Ticket #853 (defect)
Opened 10 months ago
Last modified 1 month ago
consistent time out of the WSGI server
Status: assigned
| Reported by: | lawouach | Assigned to: | fumanchu (accepted) |
|---|---|---|---|
| Priority: | high | Milestone: | 3.2 |
| Component: | wsgiserver | Keywords: | |
| Cc: | davidf@sjsoft.com, ged@openhex.org |
It appears that the fix for #810 has a collateral effect of consistent and rather unexpected 408 response due to time out. I wonder whether or not the fix is the wrong one.
Change History
09/21/08 16:33:38: Modified by stefan_betz@gmx.net
09/27/08 22:56:31: Modified by fumanchu
I can't see how the code before the fix would have done anything in the same situation except drop the conn, which hardly seems better. IMO the new code simply exposes flaws a little more. Perhaps we should increase the default socket_timeout? Apache waits 300 seconds by default (although that's during a request; its KeepAliveTimeout?, the time allowed between requests, is only 5 seconds).
10/03/08 07:24:09: Modified by lawouach
I can't see why either to be honest. That being said, I do not use CP behind any webserver and I had constant time out errors with httplib2. Commenting the lines in wsgiserver fixed the behavior.
11/24/08 12:17:50: Modified by davidf@sjsoft.com
- cc set to davidf@sjsoft.com.
We've had exactly this problem on multiple sites running Windows and CherryPy's wsgi server. Reverting r1971 effectively fixed this (it was consistently reproducible before). At the moment we're having to deploy our own patched build of CherryPy to avoid it...
11/26/08 07:51:03: Modified by lawouach
Robert, I've been through the code of the socket module [1] and it seems the timeout state is revealed by the polling sub-system (poll or select). However it isn't clear what can trigger such error in the underneath stack.
A few notes however:
- I don't recall any declared or suggested bugs of a time out nature prior to rev 1971.
- Line 135 of the wsgiserver indicates we wanted to silent the "timed out" error since (that line has been there for a long time).
Now to be fair I can understand the point of #810 but it appears the fix might not be the proper one and we need to revert it.
11/27/08 23:34:03: Modified by fumanchu
Agreed. AFAICT Apache doesn't ever emit 408 either; it appears to just drop the conn. Feel free to revert [1971] (but try to replace the test with the new behavior).
02/03/09 06:43:14: Modified by guest
I'm not sure whether it is the same problem, but on CP3.1 and IE6 on the client side, I *systematically* get a 408/409 error code (while there is absolutely no load on the server) *if* I try to submit a form without a value for all the input fields. There is no log on the server about the error. No problem for non "form" pages, no problem on firefox, nor with CP3.0.x. FWIW, here is the exact message I get:
Due to current high demand, the page you are looking for cannot be delivered right now.

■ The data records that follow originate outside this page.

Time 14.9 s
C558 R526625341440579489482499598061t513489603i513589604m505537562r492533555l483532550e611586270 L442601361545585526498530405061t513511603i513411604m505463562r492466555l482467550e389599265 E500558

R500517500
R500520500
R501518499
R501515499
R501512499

HTTP Error 408 / 409 - Not acceptable / Resource conflict
02/03/09 06:44:06: Modified by guest
- cc changed from davidf@sjsoft.com to davidf@sjsoft.com, ged@openhex.org.
05/12/09 15:52:15: Modified by fumanchu
- status changed from new to assigned.
Fixed in the python3 branch in [2272]. Needs backport to trunk.

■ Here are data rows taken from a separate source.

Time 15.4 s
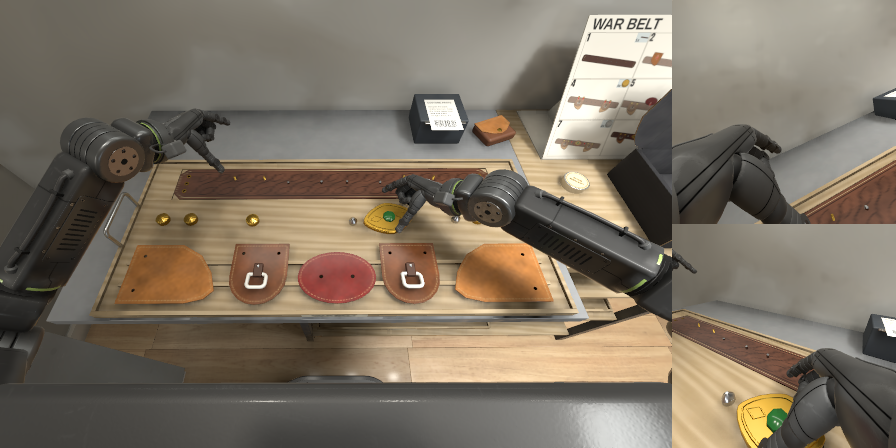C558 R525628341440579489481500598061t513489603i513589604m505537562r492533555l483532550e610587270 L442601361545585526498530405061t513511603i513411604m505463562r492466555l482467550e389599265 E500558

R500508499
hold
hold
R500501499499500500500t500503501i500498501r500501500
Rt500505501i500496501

A "normal" persistent connection should be something like this:
Connect -> [request, response] -> [request, response] -> [request, response] -> close
The source of this ticket is that the wsgiserver will potentially raise a 408 at any one of those "->" points (actually any point until the request headers are read).

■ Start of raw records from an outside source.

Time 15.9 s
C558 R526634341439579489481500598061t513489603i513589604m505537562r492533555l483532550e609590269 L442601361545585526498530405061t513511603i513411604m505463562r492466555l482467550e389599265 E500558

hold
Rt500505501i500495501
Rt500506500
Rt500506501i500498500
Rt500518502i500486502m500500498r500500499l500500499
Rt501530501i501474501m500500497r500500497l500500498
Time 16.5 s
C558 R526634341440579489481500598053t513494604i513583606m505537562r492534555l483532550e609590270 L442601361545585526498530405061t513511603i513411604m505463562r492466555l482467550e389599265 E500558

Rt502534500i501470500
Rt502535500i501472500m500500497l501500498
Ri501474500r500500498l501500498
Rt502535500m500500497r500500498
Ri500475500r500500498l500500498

But imagine the server receives a request, sends a huge response, and calls readline() to wait for the next request. It's possible that the client might wait to close the conn until after it reads and parses that huge response. It's even possible that the server will write out the 408 while the client is reading the previous response, in which case the 408 output might be appended to the client's read. Bad news.
Instead, the server should not raise 408 between requests. Instead, it should only raise 408 if either 1) no request has been started at all, or 2) we're in the middle of a request; that is, some data has been received. And of course, even in (2) it should not respond with 408 if the current response has already been started.
05/27/09 16:02:56: Modified by fumanchu
Some questions asked of the http wg at http://lists.w3.org/Archives/Public/ietf-http-wg/2009AprJun/0409.html


Works for me with Apache 2.2 on a Debian Etch Machine! Is this a Problem in the Keepalive Handling of the Python socket Module?
mfg Betz Stefan